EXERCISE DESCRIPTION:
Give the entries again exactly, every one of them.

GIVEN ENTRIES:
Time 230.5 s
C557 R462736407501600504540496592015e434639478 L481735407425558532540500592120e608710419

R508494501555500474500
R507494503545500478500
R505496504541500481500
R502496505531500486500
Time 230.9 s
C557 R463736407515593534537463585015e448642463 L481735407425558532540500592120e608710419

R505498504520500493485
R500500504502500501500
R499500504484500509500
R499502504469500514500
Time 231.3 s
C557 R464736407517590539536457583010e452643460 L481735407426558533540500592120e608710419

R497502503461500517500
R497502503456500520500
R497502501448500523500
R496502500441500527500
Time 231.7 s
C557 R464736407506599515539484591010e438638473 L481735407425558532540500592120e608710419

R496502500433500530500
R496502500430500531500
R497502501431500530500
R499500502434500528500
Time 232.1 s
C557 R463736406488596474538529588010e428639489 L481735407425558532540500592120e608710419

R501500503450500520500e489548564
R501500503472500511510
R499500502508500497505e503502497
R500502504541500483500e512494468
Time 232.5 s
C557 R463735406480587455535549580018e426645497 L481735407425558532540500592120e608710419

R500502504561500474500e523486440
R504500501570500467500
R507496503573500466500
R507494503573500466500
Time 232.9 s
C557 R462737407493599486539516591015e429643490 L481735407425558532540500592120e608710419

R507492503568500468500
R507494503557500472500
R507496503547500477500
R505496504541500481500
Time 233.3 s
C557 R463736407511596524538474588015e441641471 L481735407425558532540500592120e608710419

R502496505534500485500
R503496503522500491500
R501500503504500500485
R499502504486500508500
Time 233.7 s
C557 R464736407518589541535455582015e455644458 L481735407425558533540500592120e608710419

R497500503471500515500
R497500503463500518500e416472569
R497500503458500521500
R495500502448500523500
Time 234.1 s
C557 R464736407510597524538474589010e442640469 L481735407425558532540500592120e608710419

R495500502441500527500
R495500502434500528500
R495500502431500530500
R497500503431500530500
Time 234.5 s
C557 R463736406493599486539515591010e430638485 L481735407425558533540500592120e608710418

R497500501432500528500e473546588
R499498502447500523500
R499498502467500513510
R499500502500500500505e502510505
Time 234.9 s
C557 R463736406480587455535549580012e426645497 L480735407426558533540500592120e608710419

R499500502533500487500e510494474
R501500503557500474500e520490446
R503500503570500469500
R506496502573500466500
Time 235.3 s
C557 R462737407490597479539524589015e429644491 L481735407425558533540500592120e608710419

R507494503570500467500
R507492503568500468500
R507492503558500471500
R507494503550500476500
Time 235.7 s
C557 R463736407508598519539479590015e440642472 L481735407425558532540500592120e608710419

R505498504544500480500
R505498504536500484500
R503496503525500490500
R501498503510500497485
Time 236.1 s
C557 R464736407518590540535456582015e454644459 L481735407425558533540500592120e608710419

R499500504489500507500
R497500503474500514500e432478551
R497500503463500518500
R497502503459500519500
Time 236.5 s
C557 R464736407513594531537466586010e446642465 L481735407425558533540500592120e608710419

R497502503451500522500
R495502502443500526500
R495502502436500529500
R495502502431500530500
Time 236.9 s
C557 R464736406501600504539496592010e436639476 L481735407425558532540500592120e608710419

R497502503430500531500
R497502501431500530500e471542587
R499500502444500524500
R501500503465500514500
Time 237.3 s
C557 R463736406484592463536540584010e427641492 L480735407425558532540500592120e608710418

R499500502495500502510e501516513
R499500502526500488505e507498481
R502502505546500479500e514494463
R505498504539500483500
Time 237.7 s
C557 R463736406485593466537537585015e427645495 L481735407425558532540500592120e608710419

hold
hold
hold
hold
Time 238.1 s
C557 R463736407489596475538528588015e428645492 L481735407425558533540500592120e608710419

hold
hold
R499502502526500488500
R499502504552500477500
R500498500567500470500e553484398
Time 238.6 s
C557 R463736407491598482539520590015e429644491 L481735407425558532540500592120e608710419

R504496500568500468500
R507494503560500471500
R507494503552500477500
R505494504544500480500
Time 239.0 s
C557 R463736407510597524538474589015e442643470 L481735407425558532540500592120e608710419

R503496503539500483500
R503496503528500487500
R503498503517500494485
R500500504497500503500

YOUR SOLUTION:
Time 230.5 s
C557 R462736407501600504540496592015e434639478 L481735407425558532540500592120e608710419

R508494501555500474500
R507494503545500478500
R505496504541500481500
R502496505531500486500
Time 230.9 s
C557 R463736407515593534537463585015e448642463 L481735407425558532540500592120e608710419

R505498504520500493485
R500500504502500501500
R499500504484500509500
R499502504469500514500
Time 231.3 s
C557 R464736407517590539536457583010e452643460 L481735407426558533540500592120e608710419

R497502503461500517500
R497502503456500520500
R497502501448500523500
R496502500441500527500
Time 231.7 s
C557 R464736407506599515539484591010e438638473 L481735407425558532540500592120e608710419

R496502500433500530500
R496502500430500531500
R497502501431500530500
R499500502434500528500
Time 232.1 s
C557 R463736406488596474538529588010e428639489 L481735407425558532540500592120e608710419

R501500503450500520500e489548564
R501500503472500511510
R499500502508500497505e503502497
R500502504541500483500e512494468
Time 232.5 s
C557 R463735406480587455535549580018e426645497 L481735407425558532540500592120e608710419

R500502504561500474500e523486440
R504500501570500467500
R507496503573500466500
R507494503573500466500
Time 232.9 s
C557 R462737407493599486539516591015e429643490 L481735407425558532540500592120e608710419

R507492503568500468500
R507494503557500472500
R507496503547500477500
R505496504541500481500
Time 233.3 s
C557 R463736407511596524538474588015e441641471 L481735407425558532540500592120e608710419

R502496505534500485500
R503496503522500491500
R501500503504500500485
R499502504486500508500
Time 233.7 s
C557 R464736407518589541535455582015e455644458 L481735407425558533540500592120e608710419

R497500503471500515500
R497500503463500518500e416472569
R497500503458500521500
R495500502448500523500
Time 234.1 s
C557 R464736407510597524538474589010e442640469 L481735407425558532540500592120e608710419

R495500502441500527500
R495500502434500528500
R495500502431500530500
R497500503431500530500
Time 234.5 s
C557 R463736406493599486539515591010e430638485 L481735407425558533540500592120e608710418

R497500501432500528500e473546588
R499498502447500523500
R499498502467500513510
R499500502500500500505e502510505
Time 234.9 s
C557 R463736406480587455535549580012e426645497 L480735407426558533540500592120e608710419

R499500502533500487500e510494474
R501500503557500474500e520490446
R503500503570500469500
R506496502573500466500
Time 235.3 s
C557 R462737407490597479539524589015e429644491 L481735407425558533540500592120e608710419

R507494503570500467500
R507492503568500468500
R507492503558500471500
R507494503550500476500
Time 235.7 s
C557 R463736407508598519539479590015e440642472 L481735407425558532540500592120e608710419

R505498504544500480500
R505498504536500484500
R503496503525500490500
R501498503510500497485
Time 236.1 s
C557 R464736407518590540535456582015e454644459 L481735407425558533540500592120e608710419

R499500504489500507500
R497500503474500514500e432478551
R497500503463500518500
R497502503459500519500
Time 236.5 s
C557 R464736407513594531537466586010e446642465 L481735407425558533540500592120e608710419

R497502503451500522500
R495502502443500526500
R495502502436500529500
R495502502431500530500
Time 236.9 s
C557 R464736406501600504539496592010e436639476 L481735407425558532540500592120e608710419

R497502503430500531500
R497502501431500530500e471542587
R499500502444500524500
R501500503465500514500
Time 237.3 s
C557 R463736406484592463536540584010e427641492 L480735407425558532540500592120e608710418

R499500502495500502510e501516513
R499500502526500488505e507498481
R502502505546500479500e514494463
R505498504539500483500
Time 237.7 s
C557 R463736406485593466537537585015e427645495 L481735407425558532540500592120e608710419

hold
hold
hold
hold
Time 238.1 s
C557 R463736407489596475538528588015e428645492 L481735407425558533540500592120e608710419

hold
hold
R499502502526500488500
R499502504552500477500
R500498500567500470500e553484398
Time 238.6 s
C557 R463736407491598482539520590015e429644491 L481735407425558532540500592120e608710419

R504496500568500468500
R507494503560500471500
R507494503552500477500
R505494504544500480500
Time 239.0 s
C557 R463736407510597524538474589015e442643470 L481735407425558532540500592120e608710419

R503496503539500483500
R503496503528500487500
R503498503517500494485
R500500504497500503500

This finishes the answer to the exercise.